The Glasgow Coma Scale (GCS) is a widely used tool to assess level of consciousness and severity of TBI. It consists of three components:

  • Eye opening score (1-4)
  • Verbal response score (1-5)
  • Motor response score (1-6)

Total score ranges from 3 (deep coma) to 15 (fully awake person). Lower scores indicate more severe impairment and have been shown to correlate with mortality, disability, and functional outcome after TBI.

Pupillary Examination

Pupillary examination involves assessing:

  • Size
  • Shape
  • Reactivity to light

Abnormal findings like anisocoria, mydriasis, or miosis can indicate:

  • Intracranial lesions
  • ↑ Intracranial pressure
  • Brainstem dysfunction

Pupillary exams help identify type and location of brain injury.

Neuroimaging

Neuroimaging is essential for diagnosis, prognosis, and follow-up.
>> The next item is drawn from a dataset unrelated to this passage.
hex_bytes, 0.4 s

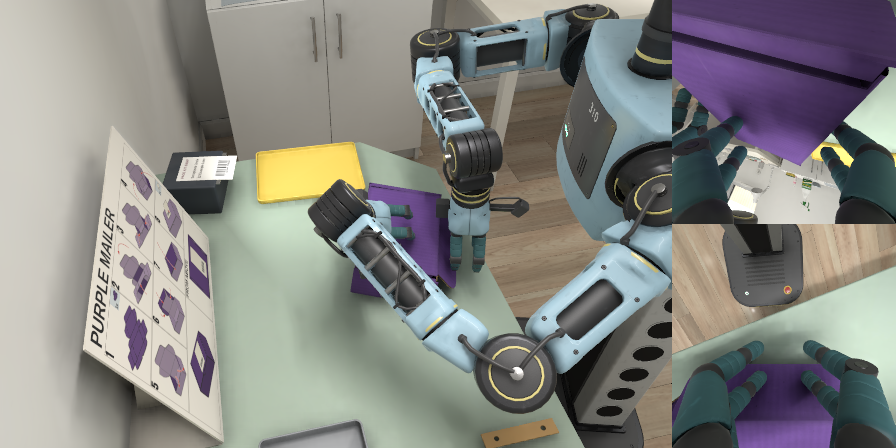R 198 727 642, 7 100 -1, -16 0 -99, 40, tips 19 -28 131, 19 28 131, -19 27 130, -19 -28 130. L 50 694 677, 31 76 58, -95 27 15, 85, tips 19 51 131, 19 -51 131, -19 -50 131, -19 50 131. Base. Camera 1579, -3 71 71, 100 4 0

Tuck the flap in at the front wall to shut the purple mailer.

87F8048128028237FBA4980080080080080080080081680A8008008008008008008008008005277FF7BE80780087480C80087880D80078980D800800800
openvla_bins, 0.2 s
Modalities include:

CT

  • Fast, widely available
  • Sensitive for detecting acute hemorrhage, fractures, mass effect
  • Limited for non-hemorrhagic injuries
  • Normal CT
    • No evidence of bleeding, swelling, or structural damage
  • Abnormal Findings
    • Skull Fractures: Linear or depressed skull fractures may be evident, particularly in more severe cases.
    • Intracranial Hemorrhage: This can include epidural hematoma (usually biconvex in shape, often associated with arterial injury), subdural hematoma (crescent-shaped, associated with venous bleeding), subarachnoid hemorrhage (blood in the subarachnoid space, often appearing as areas of increased density over the brain surface), or intraparenchymal hemorrhage (bleeding within the brain tissue itself).
    • Cerebral Contusions: These are small, punctate areas of hemorrhage within the brain, often located at the site of direct impact or at a site opposite the impact (coup-contrecoup injury).
    • Cerebral Edema: Swelling of the brain tissue, which may lead to increased intracranial pressure. It appears as areas of decreased density.
    • Brain Herniation: Displacement of brain tissue from its normal location, which can be life-threatening. This might include signs like cingulate herniation under the falx cerebri or uncal herniation into the tentorium.

MRI

  • More sensitive than CT
  • Better for non-hemorrhagic pathology
  • Provides info on extent/location of injury, recovery potential
  • Less accessible acutely, safety/monitoring challenges
  • Abnormal Findings
    • Diffuse Axonal Injury (DAI): MRI is particularly sensitive to DAI, which appears as multiple small, scattered white matter lesions on T2-weighted images. These lesions represent shearing of axons due to rotational forces during injury.
    • Microhemorrhages: Small areas of bleeding that might not be visible on CT can be detected on MRI, especially with susceptibility-weighted imaging (SWI) or gradient echo sequences.
    • Non-Hemorrhagic Contusions: Bruising of the brain tissue without significant bleeding can be better visualized on MRI.
    • Post-Traumatic Brain Atrophy: Over time, MRI can show loss of brain volume which is indicative of the chronic effects of TBI.
    • Shearing Injuries: MRI can detect subtle injuries to the white matter tracts of the brain, which might be missed on CT scans.